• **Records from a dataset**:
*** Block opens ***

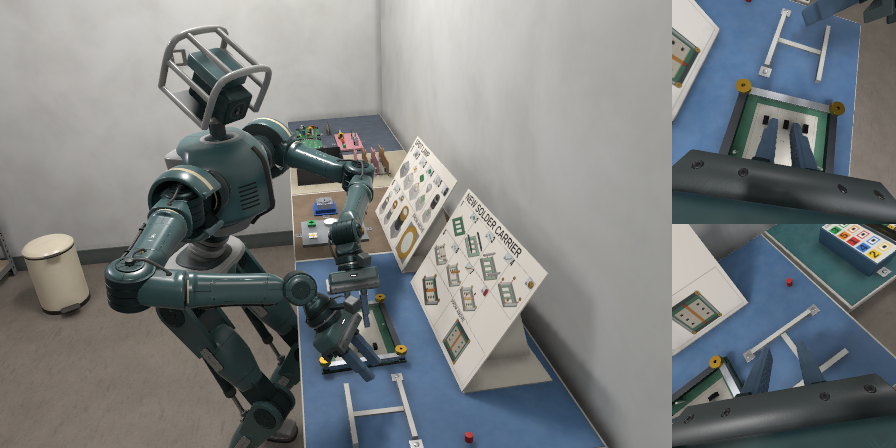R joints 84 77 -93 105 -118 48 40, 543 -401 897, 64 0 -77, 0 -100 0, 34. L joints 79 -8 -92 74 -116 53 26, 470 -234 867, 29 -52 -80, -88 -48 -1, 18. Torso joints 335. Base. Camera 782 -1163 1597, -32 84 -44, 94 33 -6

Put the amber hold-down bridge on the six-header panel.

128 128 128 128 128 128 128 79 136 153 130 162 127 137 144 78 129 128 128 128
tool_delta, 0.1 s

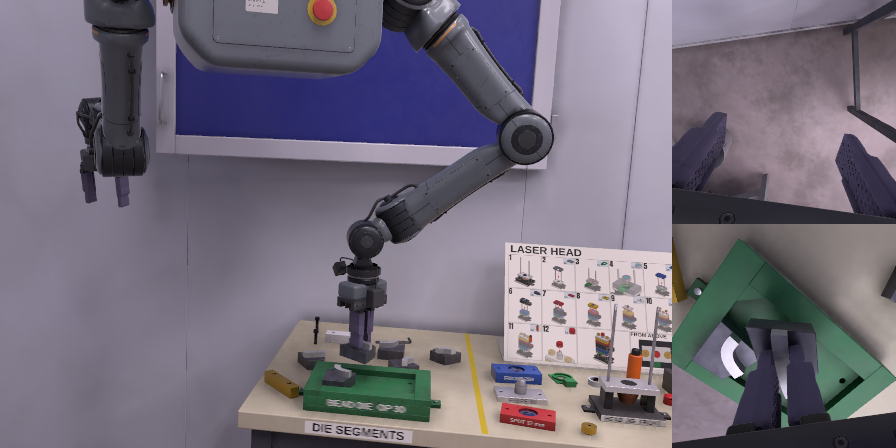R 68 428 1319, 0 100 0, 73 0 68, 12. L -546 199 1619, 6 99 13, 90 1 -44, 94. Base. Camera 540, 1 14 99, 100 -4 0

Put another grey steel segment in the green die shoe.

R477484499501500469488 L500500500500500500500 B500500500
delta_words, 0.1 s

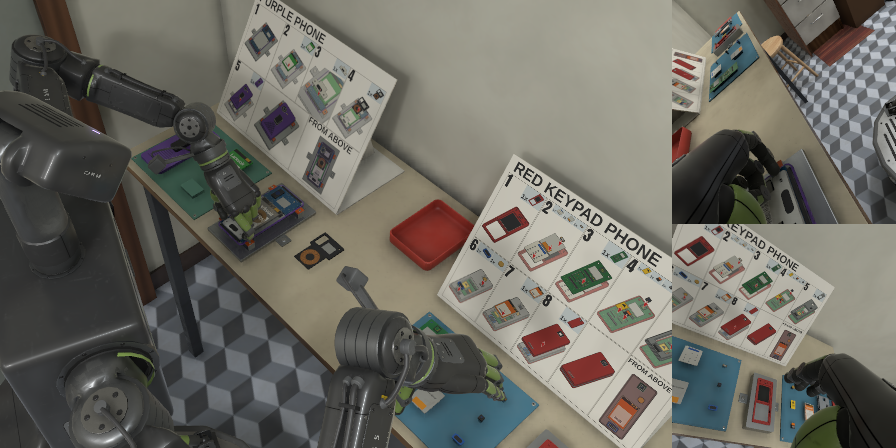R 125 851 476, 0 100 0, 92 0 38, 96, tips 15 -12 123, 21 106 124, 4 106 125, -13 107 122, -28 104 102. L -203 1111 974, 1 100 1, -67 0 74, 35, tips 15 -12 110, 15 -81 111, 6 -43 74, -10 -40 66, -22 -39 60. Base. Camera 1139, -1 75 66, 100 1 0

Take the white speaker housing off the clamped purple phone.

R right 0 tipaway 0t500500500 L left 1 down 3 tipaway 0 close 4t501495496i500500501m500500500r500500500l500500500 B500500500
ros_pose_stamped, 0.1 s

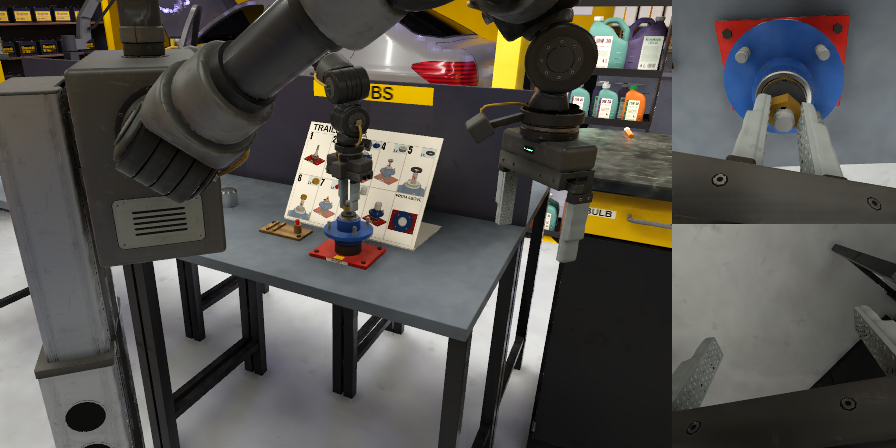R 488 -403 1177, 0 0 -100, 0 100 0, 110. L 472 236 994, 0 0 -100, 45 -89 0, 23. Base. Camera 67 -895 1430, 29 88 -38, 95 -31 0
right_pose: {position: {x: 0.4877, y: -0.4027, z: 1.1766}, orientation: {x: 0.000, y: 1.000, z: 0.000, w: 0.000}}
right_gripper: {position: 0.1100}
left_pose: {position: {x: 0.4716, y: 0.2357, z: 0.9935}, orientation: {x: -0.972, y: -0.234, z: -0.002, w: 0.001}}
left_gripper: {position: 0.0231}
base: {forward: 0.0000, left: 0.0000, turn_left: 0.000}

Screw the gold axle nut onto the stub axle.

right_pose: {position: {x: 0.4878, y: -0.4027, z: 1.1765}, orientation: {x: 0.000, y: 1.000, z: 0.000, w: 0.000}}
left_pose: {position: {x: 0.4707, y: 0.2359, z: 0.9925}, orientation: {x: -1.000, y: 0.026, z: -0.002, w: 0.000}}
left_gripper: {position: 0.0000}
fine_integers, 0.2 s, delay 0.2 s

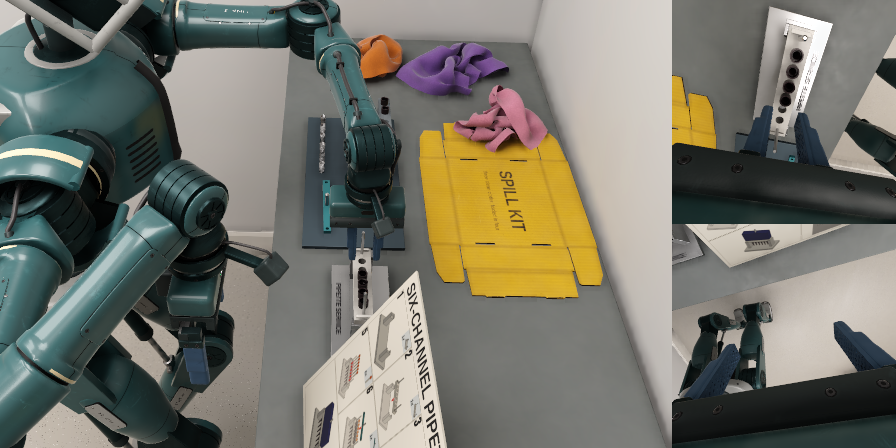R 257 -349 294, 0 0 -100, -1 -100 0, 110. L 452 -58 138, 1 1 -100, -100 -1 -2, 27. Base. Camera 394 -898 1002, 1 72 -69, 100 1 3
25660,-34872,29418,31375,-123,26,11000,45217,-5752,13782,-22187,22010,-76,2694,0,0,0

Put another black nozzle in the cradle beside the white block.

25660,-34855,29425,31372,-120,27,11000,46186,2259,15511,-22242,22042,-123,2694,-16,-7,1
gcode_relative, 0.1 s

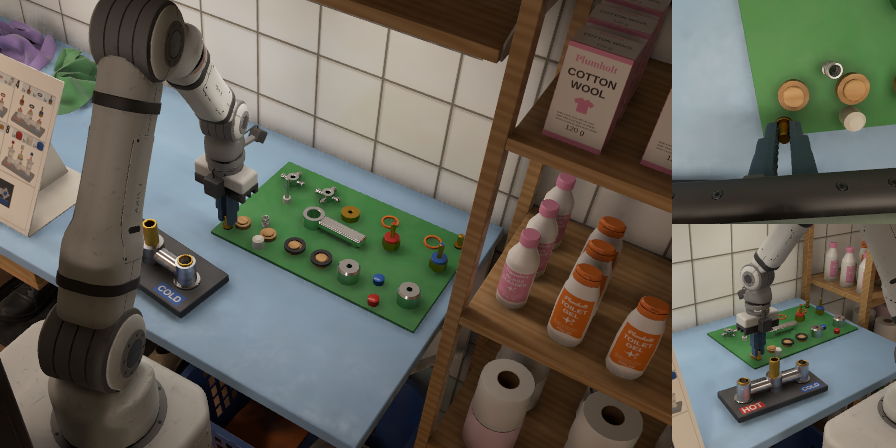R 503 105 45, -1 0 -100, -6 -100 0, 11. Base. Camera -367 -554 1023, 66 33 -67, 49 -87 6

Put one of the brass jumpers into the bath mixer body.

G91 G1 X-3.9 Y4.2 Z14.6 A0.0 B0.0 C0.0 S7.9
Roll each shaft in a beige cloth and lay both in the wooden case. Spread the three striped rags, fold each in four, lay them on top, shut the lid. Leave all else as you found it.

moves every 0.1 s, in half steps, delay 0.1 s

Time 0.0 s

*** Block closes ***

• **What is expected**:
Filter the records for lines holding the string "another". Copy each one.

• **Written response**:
Put another grey steel segment in the green die shoe.
Put another black nozzle in the cradle beside the white block.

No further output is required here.